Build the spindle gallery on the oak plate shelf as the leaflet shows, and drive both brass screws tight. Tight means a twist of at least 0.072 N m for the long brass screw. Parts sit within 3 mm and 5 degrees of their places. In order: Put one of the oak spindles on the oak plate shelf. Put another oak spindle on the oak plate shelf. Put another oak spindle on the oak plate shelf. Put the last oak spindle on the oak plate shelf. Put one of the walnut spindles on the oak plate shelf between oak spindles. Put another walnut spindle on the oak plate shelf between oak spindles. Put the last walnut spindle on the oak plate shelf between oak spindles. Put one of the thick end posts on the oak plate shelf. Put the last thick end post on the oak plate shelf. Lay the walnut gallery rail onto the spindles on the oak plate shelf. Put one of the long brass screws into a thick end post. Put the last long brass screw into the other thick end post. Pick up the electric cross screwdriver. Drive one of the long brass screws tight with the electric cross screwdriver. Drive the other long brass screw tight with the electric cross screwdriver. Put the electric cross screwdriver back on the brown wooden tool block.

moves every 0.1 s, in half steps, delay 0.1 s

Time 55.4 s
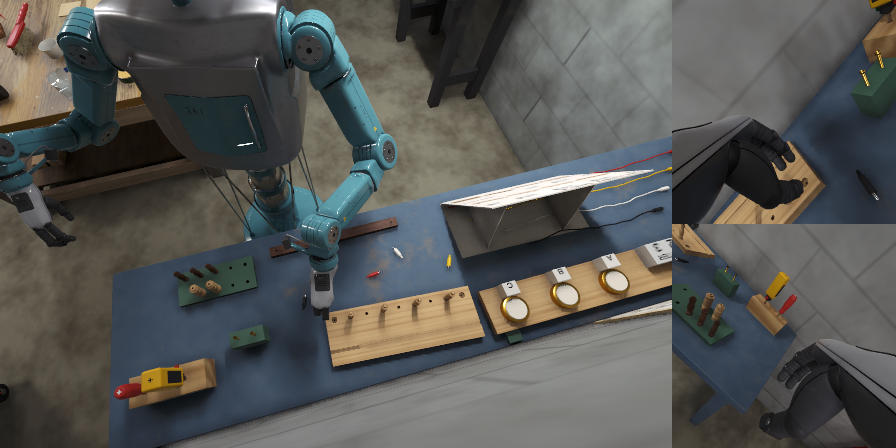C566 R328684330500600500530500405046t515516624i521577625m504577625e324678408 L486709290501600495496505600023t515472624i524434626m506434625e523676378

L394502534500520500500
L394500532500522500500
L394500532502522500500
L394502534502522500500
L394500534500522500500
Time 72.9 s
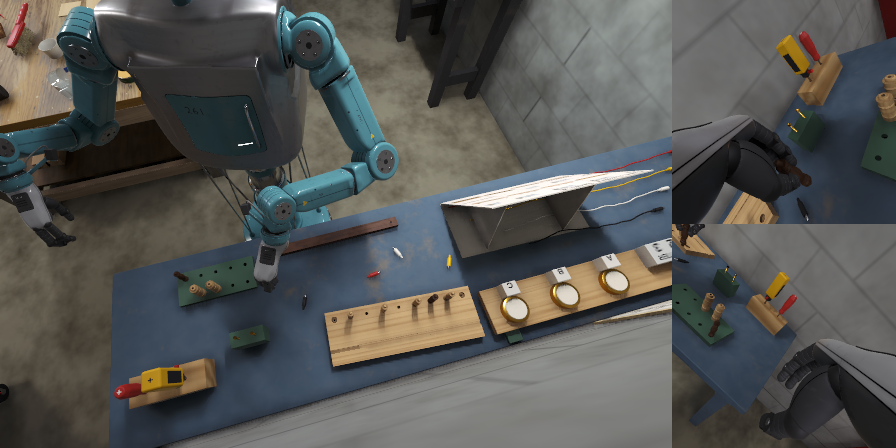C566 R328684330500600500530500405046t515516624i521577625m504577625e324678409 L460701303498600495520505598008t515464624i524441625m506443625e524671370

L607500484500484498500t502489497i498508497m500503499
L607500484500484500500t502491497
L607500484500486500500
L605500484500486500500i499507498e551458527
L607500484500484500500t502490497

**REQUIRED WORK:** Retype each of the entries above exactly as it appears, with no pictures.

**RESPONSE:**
Build the spindle gallery on the oak plate shelf as the leaflet shows, and drive both brass screws tight. Tight means a twist of at least 0.072 N m for the long brass screw. Parts sit within 3 mm and 5 degrees of their places. In order: Put one of the oak spindles on the oak plate shelf. Put another oak spindle on the oak plate shelf. Put another oak spindle on the oak plate shelf. Put the last oak spindle on the oak plate shelf. Put one of the walnut spindles on the oak plate shelf between oak spindles. Put another walnut spindle on the oak plate shelf between oak spindles. Put the last walnut spindle on the oak plate shelf between oak spindles. Put one of the thick end posts on the oak plate shelf. Put the last thick end post on the oak plate shelf. Lay the walnut gallery rail onto the spindles on the oak plate shelf. Put one of the long brass screws into a thick end post. Put the last long brass screw into the other thick end post. Pick up the electric cross screwdriver. Drive one of the long brass screws tight with the electric cross screwdriver. Drive the other long brass screw tight with the electric cross screwdriver. Put the electric cross screwdriver back on the brown wooden tool block.

moves every 0.1 s, in half steps, delay 0.1 s

Time 55.4 s
C566 R328684330500600500530500405046t515516624i521577625m504577625e324678408 L486709290501600495496505600023t515472624i524434626m506434625e523676378

L394502534500520500500
L394500532500522500500
L394500532502522500500
L394502534502522500500
L394500534500522500500
Time 72.9 s
C566 R328684330500600500530500405046t515516624i521577625m504577625e324678409 L460701303498600495520505598008t515464624i524441625m506443625e524671370

L607500484500484498500t502489497i498508497m500503499
L607500484500484500500t502491497
L607500484500486500500
L605500484500486500500i499507498e551458527
L607500484500484500500t502490497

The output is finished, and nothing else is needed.